Vor ein paar Wochen gab’s schon mal ein aehnliches Posting von einem Vertreter der Vorgangsgeneration (Zigarettenselbstdreher), der nicht glauben konnte, dass alle Urteile ueber die verschiedenen Generationen ironisch gemeint sein koennten. Mittlerweile verstehe ich seine Sorgen, manches mag arrogant rueberkommen (ist ja auch ein Generationsmerkmal, nicht -), ist aber groessenteils tatsaechlich Selbstironie. Denke ich. Vor allem das letzte Kapitel ist arg selbstkritisch…mit einer letzten Rundumueberarbeitung (passt das erste Kapitel zum letzten? was will ich eigentlich sagen? wird das auch deutlich?) waere es ein hervorragendes Stueck Generationsliteratur geworden!
All das heisst aber nicht, dass es kein gutes Buch ist - Florian Illies beobachtet ziemlich scharf und hat ein beeindruckendes Gedaechtnis.
(Ich habe gerade das Gefuehl, dass mein Artikel genauso unstrukturiert ist, wie ich es dem Buch vorwerfe… entschuldige)
Auf jeden Fall also: viel Spass beim Lesen, und erzaehl mal, was du davon haeltst!
Viele Gruesse,
barbara

Huhu!

Vielen Dank für deine ausführliche Kritik!
Ich denke, ich werde bei Gelgenheit mal wagen :wink: Vielleicht hat die Stadtbiblitothek das Buch ja, dann leihe ich es erstmal nur aus.

ja, ich hab’s gelesen, und finde es durchaus lesenswert (vor
allem, wenn man selbst der Generation Golf angehoert).

Naja, bin 25 - das haut noch so hin :wink:

Und aergerliche Tippfehler habe ich auch gefunden; das mag
kleinlich sein, aber mich stoerts (vor allem, wenn der Autor
gerade ueber die Penibilitaet der Generation spricht. :open_mouth:)).

*lach* Sowas stört mich in Büchern aber auch!
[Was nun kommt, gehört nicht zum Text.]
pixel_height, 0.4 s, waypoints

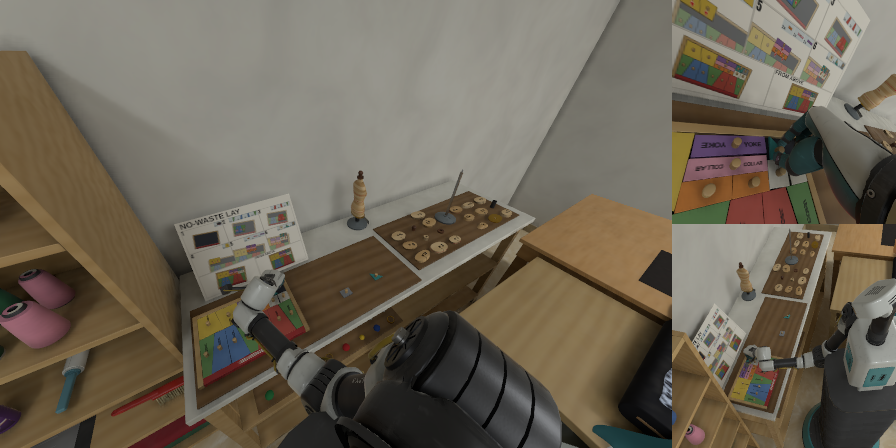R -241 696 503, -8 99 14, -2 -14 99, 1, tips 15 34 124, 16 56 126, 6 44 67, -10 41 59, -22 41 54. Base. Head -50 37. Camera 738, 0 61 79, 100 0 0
Auf jeden Fall also: viel Spass beim Lesen, und erzaehl mal,
was du davon haeltst!

Ja, mache ich dann später mal - kann aber noch etwas dauern! Ich habe hier noch einige andere Bücher liegen… :smile: *freu*

Bye, Vanessa

Ich habe das Buch auch gelesen.
Am Anfang war ich auch total begeistert, aber das verflog dann immer mehr (naja, hatte auch nie 'nen Golf). Irgendwann hatte ich nicht mehr dieses begeisternde Gefühl von „ach, ja, genau so war das“. Es fehlen leider so zentrale Sozialisations-Agenturen wie Colt Seavers, Captain Future, der Flutschfinger, der C64, der Unterschied zwischen „Hallo Spencer“ und der „Sesamstraße“ und dieses seltsame Phänomen, daß in den Musikvideos alle Frauen aussehen wie Nutten (was damals irgendwie niemand gemerkt hat).
Das Buch läßt in der Tat irgendwie nach beim Lesen. Aber trotzdem insgesamt ganz nett. Im Leben-Teil der „Zeit“ war auch mal eine Doppelseite über die 80er - mit ganz vielen Bildern.

Also insgesamt ist das doch recht lesenswert.